Metadata-Version: 2.4
Name: dashai_deepseek_model_package
Version: 0.0.6
Summary: DeepSeek Model for DashAI
Project-URL: Homepage, https://github.com/DashAISoftware/DashAI
Project-URL: Issues, https://github.com/DashAISoftware/DashAI/issues
Author: DashAI team
Author-email: dashaisoftware@gmail.com
Keywords: DashAI,Model
Requires-Python: >=3.8
Requires-Dist: huggingface-hub>=0.29.1
Requires-Dist: llama-cpp-python>=0.2.90
Description-Content-Type: text/markdown

# DeepSeek LLM Plugin for DashAI

This plugin integrates two DeepSeek models into the DashAI framework using the `llama.cpp` backend.

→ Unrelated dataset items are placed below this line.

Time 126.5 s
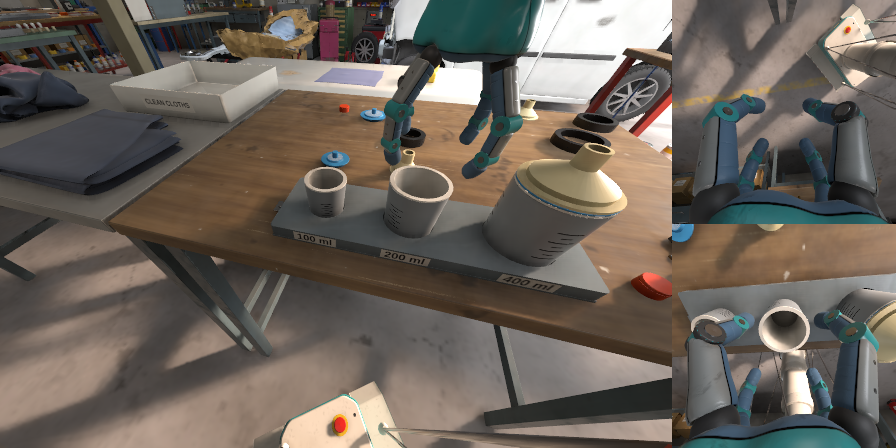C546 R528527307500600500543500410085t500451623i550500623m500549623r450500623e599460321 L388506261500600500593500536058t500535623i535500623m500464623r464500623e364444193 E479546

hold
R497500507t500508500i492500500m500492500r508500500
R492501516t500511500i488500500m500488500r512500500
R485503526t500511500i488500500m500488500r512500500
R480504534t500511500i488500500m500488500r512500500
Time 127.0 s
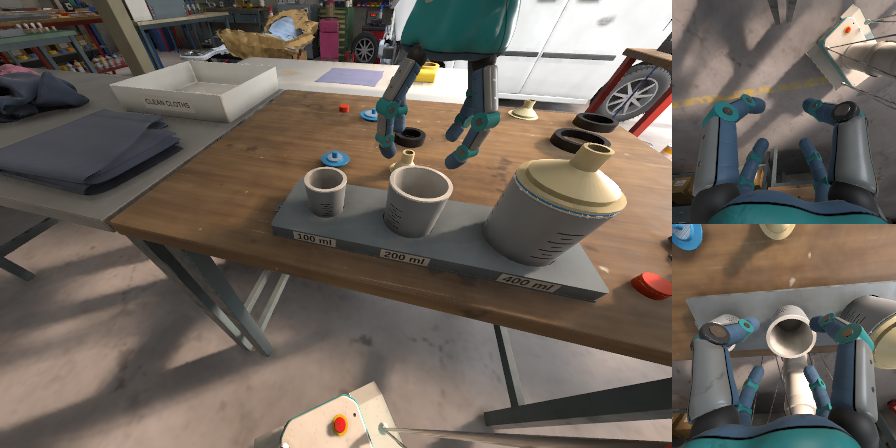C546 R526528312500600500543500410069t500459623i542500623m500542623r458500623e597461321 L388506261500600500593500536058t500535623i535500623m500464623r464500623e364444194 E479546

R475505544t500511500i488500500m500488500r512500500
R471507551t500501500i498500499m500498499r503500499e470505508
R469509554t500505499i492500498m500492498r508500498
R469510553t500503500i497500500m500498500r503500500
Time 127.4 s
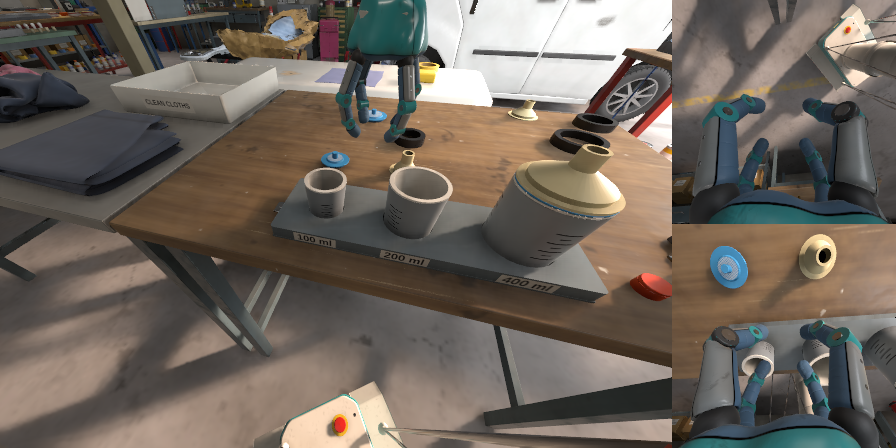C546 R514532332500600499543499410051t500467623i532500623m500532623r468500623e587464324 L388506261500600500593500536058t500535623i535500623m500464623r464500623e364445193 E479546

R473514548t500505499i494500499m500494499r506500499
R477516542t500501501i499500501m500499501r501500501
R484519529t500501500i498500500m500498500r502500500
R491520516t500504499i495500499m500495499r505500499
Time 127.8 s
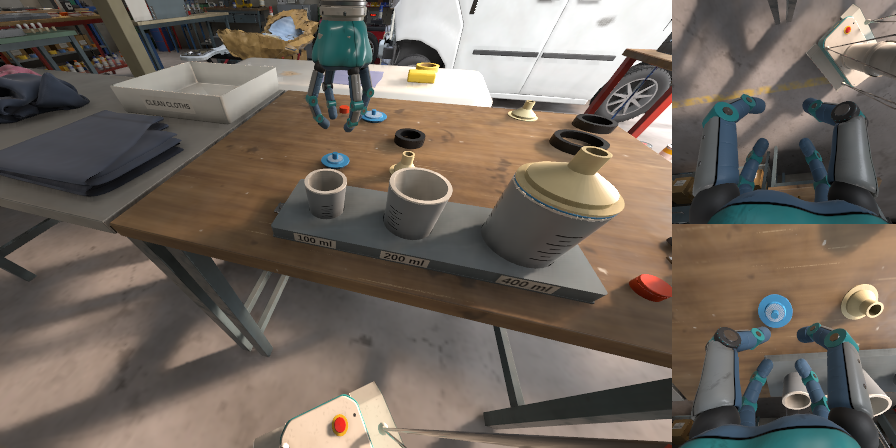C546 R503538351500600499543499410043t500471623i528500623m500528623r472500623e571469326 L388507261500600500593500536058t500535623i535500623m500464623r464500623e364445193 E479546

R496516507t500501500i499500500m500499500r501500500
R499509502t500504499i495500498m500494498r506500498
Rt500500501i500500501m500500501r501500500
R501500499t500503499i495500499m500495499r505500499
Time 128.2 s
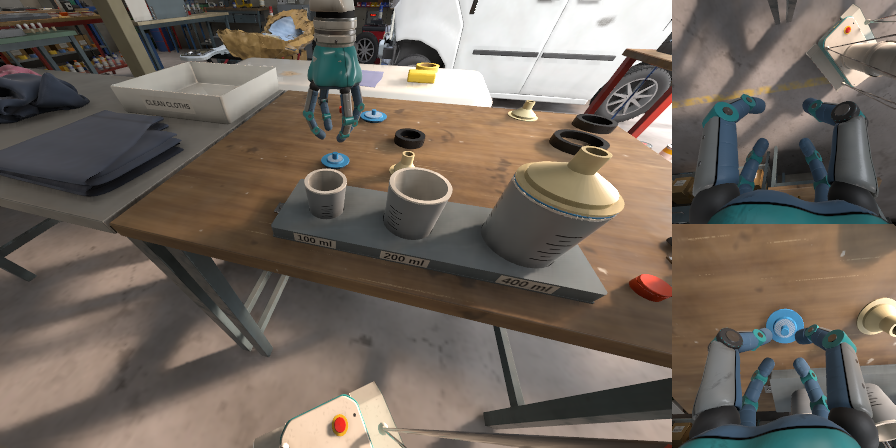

It enables text generation tasks through a lightweight and efficient inference engine with support for quantized GGUF models.

## Included Models

### 1. DeepSeek LLM 7B Chat

- Pretrained chat-oriented model for general text generation
- Based on [`TheBloke/deepseek-llm-7B-chat-GGUF`](https://huggingface.co/TheBloke/deepseek-llm-7B-chat-GGUF)
- Uses quantized file: `deepseek-llm-7b-chat.Q5_K_M.gguf`

### 2. DeepSeek Coder 6.7B Instruct

- Instruction-tuned model for code-related and general instruction tasks
- Initialized from `deepseek-coder-6.7b-base`, fine-tuned on 2B instruction tokens
- Based on [`TheBloke/deepseek-coder-6.7B-instruct-GGUF`](https://huggingface.co/TheBloke/deepseek-coder-6.7B-instruct-GGUF)
- Uses quantized file: `deepseek-coder-6.7b-instruct.Q5_K_M.gguf`

Both models use the **Q5_K_M** quantization method for a balance of quality and efficiency, and are compatible with both CPU and GPU inference.

## Components

### DeepSeekModel

- Implements the `TextToTextGenerationTaskModel` interface from DashAI
- Uses the `llama.cpp` backend with GGUF support
- Loads the model from Hugging Face at runtime
- Supports configurable generation parameters
- Automatically truncates long prompts and uses custom stop sequences for cleaner output

## Features

- Configurable text generation with:
  - `max_tokens`: Number of tokens to generate
  - `temperature`: Controls output randomness
  - `frequency_penalty`: Reduces repetition
  - `n_ctx`: Context window size
  - `device`: `"cpu"` or `"gpu"`
- Efficient memory usage with GGUF quantization
- Custom stop sequence: `["Q:"]`

## Model Parameters

| Parameter           | Description                                      | Default              |
| ------------------- | ------------------------------------------------ | -------------------- |
| `max_tokens`        | Maximum number of tokens to generate             | 100                  |
| `temperature`       | Sampling temperature (higher = more random)      | 0.7                  |
| `frequency_penalty` | Penalizes repeated tokens to encourage diversity | 0.1                  |
| `n_ctx`             | Maximum context window (tokens in prompt)        | 4096                 |
| `device`            | Inference device                                 | `"gpu"` if available |

## Requirements

- `DashAI`
- `llama-cpp-python`
- Model files from Hugging Face:
  - [`TheBloke/deepseek-llm-7B-chat-GGUF`](https://huggingface.co/TheBloke/deepseek-llm-7B-chat-GGUF)
  - [`TheBloke/deepseek-coder-6.7B-instruct-GGUF`](https://huggingface.co/TheBloke/deepseek-coder-6.7B-instruct-GGUF)

## Notes

This plugin uses the **GGUF** format, introduced by the `llama.cpp` team in August 2023.  
GGUF replaces the older **GGML** format, which is no longer supported.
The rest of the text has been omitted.